ClawMark: A Living-World Benchmark for Multi-Turn, Multi-Day, Multimodal Coworker Agents
Abstract Overview
ClawMark is a benchmark for evaluating coworker-style language agents on multi-turn workflows that unfold across multiple in-universe working days. It places agents in a dynamic, stateful sandbox with five services—filesystem, email, calendar, knowledge base, and spreadsheet—where external state can change between turns through both announced and silent updates. The benchmark emphasizes raw multimodal evidence, including images, scanned PDFs, audio, video, and spreadsheets, and uses deterministic rule-based scoring rather than LLM-based judging. The current release contains 100 tasks across 13 professional scenarios, scored by 1,537 Python checkers over post-execution service state.
Novelty
The paper's main novelty is the combination of three evaluation properties usually separated in prior benchmarks: multi-day task structure with 2–6 turns per task, exogenous between-turn environment mutation (both announced and silent), and full multimodal office-style evidence delivered without pre-transcription. It is also distinctive in enforcing a no-LLM-as-judge protocol with deterministic checker-based verification and bit-identical re-run consistency requirements for release.
Results
Across seven frontier agent systems, the best weighted score is 75.8 (Claude Sonnet 4.6) while the best strict Task Success reaches only 20.0% (Claude Opus 4.6), indicating that partial progress is common but complete workflow completion remains rare. Turn-level analysis on the 73 three-turn tasks shows six of seven models drop in performance after the first exogenous environment update on Day 2, and failure-mode analysis reveals silent-change detection (56.5% fail rate) and backend writeback (53.6% fail rate) as the dominant failure categories.
Key Points
- ClawMark evaluates agents in evolving multi-day office workflows with exogenous between-turn state changes, rather than single static episodes, spanning 100 tasks across 13 professional scenarios.

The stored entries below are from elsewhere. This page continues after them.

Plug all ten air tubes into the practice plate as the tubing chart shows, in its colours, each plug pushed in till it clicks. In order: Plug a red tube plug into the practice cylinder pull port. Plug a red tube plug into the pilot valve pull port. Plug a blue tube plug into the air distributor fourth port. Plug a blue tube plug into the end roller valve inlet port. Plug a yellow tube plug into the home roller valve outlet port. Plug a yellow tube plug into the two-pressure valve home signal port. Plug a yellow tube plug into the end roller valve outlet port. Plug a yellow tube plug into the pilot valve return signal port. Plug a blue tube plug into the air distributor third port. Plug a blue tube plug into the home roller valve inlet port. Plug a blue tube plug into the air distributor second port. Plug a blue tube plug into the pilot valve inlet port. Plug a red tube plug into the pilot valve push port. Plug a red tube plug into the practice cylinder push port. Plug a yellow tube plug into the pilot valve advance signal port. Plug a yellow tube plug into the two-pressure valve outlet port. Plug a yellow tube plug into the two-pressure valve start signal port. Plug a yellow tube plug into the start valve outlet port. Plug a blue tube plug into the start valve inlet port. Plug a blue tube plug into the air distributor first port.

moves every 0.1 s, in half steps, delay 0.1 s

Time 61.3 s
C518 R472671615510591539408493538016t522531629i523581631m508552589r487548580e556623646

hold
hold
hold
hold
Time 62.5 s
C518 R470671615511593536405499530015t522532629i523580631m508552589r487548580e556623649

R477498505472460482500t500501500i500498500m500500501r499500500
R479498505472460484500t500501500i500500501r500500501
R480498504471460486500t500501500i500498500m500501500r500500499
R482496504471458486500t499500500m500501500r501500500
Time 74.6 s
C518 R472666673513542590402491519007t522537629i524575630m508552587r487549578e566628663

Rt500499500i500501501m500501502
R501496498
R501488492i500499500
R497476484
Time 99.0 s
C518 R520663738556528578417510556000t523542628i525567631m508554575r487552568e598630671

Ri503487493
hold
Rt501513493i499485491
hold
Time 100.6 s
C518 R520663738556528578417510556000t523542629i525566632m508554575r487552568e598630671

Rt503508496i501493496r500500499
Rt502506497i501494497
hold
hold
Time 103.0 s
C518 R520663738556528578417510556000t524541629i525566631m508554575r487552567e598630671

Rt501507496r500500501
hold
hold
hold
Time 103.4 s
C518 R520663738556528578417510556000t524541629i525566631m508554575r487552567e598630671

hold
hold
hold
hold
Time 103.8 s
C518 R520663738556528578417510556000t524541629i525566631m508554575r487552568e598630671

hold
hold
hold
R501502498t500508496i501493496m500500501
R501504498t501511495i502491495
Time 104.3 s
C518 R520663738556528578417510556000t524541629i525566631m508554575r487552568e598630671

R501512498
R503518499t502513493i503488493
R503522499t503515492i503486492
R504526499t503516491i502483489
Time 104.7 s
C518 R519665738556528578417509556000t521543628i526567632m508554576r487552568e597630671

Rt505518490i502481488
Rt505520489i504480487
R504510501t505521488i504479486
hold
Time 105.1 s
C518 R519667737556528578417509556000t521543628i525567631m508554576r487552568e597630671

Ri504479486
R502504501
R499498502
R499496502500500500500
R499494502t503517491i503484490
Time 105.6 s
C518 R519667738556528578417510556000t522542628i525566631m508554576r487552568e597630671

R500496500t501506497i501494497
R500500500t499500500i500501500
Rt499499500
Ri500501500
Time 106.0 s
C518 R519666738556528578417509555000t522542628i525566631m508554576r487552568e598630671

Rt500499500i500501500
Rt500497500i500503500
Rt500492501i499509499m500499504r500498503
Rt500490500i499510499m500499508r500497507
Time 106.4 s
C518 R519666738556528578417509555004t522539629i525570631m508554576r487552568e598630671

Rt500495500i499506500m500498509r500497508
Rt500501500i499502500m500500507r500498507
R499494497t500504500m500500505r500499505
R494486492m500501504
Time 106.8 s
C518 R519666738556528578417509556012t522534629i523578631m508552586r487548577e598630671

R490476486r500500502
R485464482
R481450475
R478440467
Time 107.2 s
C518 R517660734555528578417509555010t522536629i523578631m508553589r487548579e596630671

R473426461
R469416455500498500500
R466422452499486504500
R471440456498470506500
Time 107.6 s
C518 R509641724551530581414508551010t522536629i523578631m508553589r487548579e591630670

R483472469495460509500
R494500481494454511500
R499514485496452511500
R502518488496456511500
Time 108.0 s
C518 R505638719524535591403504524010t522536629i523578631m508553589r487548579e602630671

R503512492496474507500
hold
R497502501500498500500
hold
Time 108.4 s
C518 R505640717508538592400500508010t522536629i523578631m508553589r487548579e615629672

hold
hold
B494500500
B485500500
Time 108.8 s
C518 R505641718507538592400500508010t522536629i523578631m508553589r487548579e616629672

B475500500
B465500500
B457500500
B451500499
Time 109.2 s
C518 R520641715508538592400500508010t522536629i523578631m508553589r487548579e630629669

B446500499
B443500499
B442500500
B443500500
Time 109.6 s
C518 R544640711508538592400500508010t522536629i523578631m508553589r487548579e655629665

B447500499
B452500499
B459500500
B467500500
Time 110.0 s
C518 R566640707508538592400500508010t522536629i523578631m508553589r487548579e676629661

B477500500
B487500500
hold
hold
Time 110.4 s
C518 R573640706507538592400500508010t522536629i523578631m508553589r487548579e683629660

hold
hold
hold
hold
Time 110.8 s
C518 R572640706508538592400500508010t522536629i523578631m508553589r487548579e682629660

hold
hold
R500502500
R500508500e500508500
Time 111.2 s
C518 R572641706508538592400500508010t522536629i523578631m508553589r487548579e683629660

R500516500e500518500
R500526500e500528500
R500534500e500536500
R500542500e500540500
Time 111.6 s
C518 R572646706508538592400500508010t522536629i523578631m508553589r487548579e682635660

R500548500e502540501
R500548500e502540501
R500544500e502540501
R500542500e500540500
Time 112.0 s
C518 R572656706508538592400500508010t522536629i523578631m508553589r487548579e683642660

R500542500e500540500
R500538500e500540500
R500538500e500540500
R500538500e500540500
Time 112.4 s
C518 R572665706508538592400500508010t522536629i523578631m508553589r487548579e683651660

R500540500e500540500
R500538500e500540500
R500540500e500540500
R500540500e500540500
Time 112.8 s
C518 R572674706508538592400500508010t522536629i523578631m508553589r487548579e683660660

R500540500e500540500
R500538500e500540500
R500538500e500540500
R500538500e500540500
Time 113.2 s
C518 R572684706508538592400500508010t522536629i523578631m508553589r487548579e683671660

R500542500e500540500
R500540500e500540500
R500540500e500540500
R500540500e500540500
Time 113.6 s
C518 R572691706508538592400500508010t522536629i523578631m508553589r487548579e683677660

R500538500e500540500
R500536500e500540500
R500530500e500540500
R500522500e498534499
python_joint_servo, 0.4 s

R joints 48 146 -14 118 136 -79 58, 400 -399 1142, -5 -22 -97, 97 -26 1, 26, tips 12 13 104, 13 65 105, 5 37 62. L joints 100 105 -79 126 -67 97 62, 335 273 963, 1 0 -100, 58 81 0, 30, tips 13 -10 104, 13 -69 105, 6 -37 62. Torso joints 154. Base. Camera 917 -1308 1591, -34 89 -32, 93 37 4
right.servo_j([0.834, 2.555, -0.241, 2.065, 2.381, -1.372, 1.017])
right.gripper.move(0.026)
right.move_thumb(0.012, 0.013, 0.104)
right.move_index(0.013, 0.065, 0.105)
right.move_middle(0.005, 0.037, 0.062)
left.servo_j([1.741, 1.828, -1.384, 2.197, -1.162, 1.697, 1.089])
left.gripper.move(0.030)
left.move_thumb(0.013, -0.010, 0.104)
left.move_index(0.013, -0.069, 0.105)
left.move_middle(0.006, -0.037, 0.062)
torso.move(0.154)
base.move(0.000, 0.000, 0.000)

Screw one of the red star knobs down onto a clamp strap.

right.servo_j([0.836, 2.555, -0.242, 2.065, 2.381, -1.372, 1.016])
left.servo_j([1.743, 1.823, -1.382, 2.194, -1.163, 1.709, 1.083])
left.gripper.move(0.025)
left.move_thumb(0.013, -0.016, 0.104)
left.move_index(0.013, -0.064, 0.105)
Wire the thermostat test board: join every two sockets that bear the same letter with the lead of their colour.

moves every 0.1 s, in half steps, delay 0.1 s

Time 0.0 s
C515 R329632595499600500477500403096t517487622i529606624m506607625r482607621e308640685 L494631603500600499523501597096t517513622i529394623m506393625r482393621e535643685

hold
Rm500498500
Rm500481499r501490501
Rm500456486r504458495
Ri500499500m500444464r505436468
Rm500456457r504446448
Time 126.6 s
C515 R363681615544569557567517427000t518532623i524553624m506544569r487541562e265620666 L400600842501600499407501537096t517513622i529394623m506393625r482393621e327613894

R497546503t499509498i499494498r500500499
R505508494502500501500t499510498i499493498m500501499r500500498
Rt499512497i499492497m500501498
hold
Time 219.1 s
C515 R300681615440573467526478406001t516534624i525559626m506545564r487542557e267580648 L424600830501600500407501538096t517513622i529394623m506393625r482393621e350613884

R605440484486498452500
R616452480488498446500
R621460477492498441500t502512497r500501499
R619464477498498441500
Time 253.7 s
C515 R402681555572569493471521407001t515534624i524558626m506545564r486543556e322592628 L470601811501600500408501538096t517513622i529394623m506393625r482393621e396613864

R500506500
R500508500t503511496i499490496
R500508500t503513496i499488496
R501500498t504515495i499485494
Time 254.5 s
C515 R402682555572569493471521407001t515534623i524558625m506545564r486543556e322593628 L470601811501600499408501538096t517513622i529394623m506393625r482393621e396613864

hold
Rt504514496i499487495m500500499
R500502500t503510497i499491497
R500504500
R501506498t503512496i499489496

- The benchmark uses five stateful sandboxed services and rule-based scoring with 1,537 deterministic Python checkers (including 55 red-line constraints), avoiding LLM-as-judge evaluation and requiring bit-identical verdicts across re-runs.
- Empirical results show substantial headroom: no model exceeds 75.8 weighted score, strict Task Success remains at most 20.0%, and the two dominant failure modes—silent-change detection (56.5% fail rate) and backend writeback (53.6% fail rate)—highlight adaptation to exogenous state changes as a key open challenge.